Statistical analysis

Statistical differences of test results between different cohorts were analyzed using student t test, two-sample assuming unequal variances. P values < 0.05 were considered as significant difference. The numbers of asterisks indicate significance levels of P values, for example, the symbols of *, **, ***, and **** represent P values of ≤ 0.05, ≤ 0.01, ≤ 0.001, and ≤ 0.0001, respectively. If there is no significant difference (P > 0.05) between the groups, the results are presented as “ns”, namely, not significant.

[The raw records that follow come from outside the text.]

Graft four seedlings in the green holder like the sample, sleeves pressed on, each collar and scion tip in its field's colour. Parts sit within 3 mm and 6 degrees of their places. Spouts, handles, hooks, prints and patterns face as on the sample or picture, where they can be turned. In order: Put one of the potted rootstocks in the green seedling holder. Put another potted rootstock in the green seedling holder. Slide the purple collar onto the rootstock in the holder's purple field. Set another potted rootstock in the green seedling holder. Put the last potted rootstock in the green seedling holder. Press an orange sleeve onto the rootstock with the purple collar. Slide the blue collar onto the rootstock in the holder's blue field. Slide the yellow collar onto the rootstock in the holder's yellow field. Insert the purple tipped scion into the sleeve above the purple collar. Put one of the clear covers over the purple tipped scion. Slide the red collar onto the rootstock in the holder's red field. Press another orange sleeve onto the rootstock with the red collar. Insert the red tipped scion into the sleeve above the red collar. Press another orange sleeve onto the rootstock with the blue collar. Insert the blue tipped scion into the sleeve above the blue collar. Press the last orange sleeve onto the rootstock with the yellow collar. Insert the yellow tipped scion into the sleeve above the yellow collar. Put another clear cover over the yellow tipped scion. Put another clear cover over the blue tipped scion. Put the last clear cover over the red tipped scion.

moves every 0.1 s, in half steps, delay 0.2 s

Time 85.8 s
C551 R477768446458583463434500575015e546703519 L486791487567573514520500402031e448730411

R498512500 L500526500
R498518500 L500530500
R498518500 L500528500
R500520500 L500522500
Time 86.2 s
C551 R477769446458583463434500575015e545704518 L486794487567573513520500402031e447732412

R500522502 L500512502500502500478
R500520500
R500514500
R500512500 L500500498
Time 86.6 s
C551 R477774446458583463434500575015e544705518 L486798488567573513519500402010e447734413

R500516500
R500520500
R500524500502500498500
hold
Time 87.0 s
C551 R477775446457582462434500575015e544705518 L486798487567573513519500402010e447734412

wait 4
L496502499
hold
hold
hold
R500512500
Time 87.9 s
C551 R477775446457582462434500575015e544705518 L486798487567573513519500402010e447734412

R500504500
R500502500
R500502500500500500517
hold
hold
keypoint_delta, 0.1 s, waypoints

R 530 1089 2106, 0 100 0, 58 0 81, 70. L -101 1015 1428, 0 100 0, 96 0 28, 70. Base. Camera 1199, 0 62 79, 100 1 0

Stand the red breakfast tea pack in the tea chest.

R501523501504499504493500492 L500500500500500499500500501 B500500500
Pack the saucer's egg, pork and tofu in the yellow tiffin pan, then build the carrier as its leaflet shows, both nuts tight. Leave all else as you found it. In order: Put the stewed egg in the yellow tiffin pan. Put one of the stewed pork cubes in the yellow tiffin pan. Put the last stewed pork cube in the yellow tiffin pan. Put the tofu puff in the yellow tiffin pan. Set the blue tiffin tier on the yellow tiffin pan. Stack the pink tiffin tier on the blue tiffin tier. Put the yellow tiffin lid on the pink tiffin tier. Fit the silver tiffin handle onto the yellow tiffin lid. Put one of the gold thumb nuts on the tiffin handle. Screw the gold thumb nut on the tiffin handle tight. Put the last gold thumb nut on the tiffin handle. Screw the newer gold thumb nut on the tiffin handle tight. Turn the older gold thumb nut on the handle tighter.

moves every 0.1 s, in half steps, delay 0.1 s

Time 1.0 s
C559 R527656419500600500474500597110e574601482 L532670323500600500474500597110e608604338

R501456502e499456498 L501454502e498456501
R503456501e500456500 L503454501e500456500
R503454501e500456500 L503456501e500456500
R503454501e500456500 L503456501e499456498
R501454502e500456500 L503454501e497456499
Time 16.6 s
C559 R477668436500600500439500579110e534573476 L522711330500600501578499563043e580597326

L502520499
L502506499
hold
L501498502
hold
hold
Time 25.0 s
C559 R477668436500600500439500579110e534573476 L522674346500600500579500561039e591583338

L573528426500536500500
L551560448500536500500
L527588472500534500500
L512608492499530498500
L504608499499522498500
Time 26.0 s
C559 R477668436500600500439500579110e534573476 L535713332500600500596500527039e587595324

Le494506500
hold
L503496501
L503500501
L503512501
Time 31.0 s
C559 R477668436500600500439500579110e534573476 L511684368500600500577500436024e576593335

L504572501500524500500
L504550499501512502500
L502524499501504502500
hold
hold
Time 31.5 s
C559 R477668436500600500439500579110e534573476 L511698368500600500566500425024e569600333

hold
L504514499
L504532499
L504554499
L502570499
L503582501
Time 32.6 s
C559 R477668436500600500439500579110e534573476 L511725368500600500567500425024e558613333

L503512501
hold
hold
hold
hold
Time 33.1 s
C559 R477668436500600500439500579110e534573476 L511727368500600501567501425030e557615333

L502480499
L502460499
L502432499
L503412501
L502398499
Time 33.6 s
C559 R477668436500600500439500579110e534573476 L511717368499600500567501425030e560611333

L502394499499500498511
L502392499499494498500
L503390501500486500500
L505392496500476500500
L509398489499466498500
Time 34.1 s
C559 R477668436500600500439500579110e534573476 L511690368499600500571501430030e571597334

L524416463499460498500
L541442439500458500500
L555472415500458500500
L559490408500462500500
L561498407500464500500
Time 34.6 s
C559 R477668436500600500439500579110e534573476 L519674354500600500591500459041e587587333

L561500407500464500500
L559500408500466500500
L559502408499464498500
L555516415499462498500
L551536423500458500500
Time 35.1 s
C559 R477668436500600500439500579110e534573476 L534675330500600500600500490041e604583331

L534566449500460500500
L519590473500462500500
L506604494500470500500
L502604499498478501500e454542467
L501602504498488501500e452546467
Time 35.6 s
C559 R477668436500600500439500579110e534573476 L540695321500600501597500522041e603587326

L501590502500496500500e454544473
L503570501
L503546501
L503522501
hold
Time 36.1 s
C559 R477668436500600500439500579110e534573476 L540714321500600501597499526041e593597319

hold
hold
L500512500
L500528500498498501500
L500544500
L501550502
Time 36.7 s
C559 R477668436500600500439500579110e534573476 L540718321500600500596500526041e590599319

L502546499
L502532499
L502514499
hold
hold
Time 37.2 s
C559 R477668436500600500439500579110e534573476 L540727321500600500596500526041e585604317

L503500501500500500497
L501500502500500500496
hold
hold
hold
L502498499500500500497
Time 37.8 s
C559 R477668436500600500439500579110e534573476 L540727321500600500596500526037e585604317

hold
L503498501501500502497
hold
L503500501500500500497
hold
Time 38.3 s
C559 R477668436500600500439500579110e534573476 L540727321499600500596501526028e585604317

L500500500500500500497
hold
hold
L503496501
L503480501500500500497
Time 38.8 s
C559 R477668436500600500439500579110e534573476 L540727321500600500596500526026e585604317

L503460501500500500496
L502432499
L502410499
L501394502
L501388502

Spearman’s rank-order correlation was used to analyze the correlation between the D2Dx immunity test scores of COVID-19 patients in the severe symptom cohort and the days from symptom onset to blood draw. The strength of the correlation was interpreted according to the scale suggest by Akoglu47: correlation coefficient 1—perfect; 0.7–0.9—strong positive correlation; 0.4–0.6—moderate positive correlation; 0.1–0.3—weak positive correlation; and 0—zero correlation. Both student t test and Spearman’s rank-order correlation was conducted using the data analysis function in Microsoft Office 2010 Excel software.